Early in her graduate career, Donna took a course in Computational Biology. The computational problems inherent in genomic mapping, an important first step of the Human Genome Project, inspired her to apply her algorithmic and machine learning expertise to this practical challenge. The summer job she took at the MIT / Whitehead Institute Center for Genome Research (WICGR) in 1994 never really ended, though she completed her Ph.D. in Computer Science in 1996. Her thesis includes formal computational models of machine learning as well as the algorithms used to build the first large-scale integrated maps of the entire human genome.

After graduation, Donna formally joined the research staff of the MIT/WICGR as a postdoctoral associate leading the mapping informatics group. She worked on maps of the mouse and rat genomes as well as the human.

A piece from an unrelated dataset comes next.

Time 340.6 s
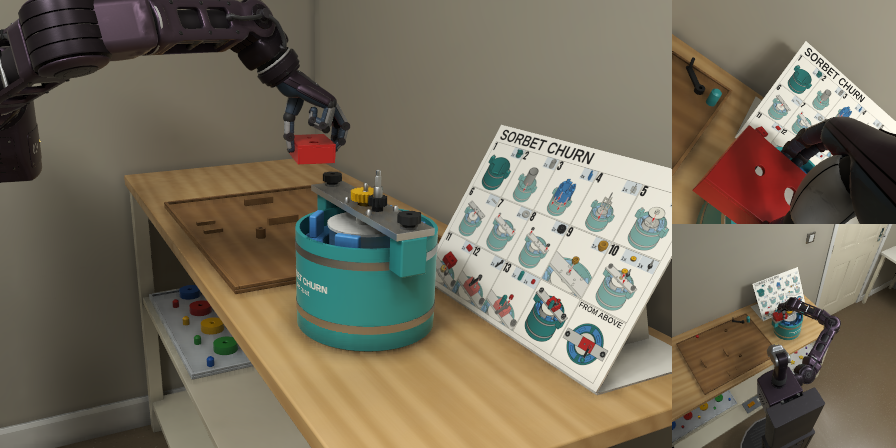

She then joined the Cancer Genomics group, where she developed methods for analyzing data from the then-new expression microarray technology. Her work there led to the first paper showing that expression data could be used to classify cancer in a clincally relevant fashion.

In 2000, Donna moved to Genetics Institute (which later became Wyeth Research) in Cambridge, MA, where she worked on developing novel methods of analyzing gene expression data and applying these techniques to the support and analysis of pharmacogenomics in clinical trials.

Jointly recruited by the Engineering and Medical Schools at Tufts, Donna was appointed as an Associate Professor of Computer Science in January, 2005, and she holds a secondary appointment in the Department of Pathology at Tufts University School of Medicine. She returns to academia eager to combine her practical drug-development expertise with her quest for better applications of genomic data to the diagnosis and treatment of human disease.